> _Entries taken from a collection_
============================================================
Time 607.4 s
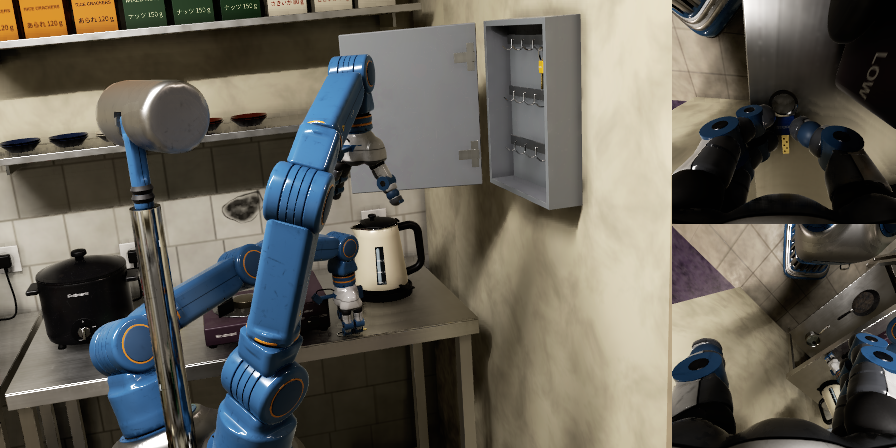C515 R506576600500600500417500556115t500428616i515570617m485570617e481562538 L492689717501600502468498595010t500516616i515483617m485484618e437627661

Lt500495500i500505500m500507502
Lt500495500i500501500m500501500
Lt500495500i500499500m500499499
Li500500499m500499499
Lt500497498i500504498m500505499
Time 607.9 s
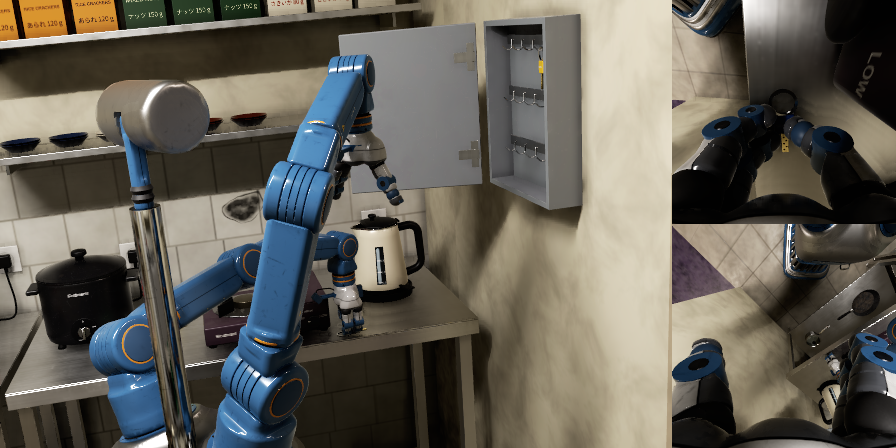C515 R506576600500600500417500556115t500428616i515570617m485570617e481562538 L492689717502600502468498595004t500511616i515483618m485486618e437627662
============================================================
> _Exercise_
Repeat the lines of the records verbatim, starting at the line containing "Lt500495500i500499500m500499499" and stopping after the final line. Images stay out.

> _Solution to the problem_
Lt500495500i500499500m500499499
Li500500499m500499499
Lt500497498i500504498m500505499
Time 607.9 s
C515 R506576600500600500417500556115t500428616i515570617m485570617e481562538 L492689717502600502468498595004t500511616i515483618m485486618e437627662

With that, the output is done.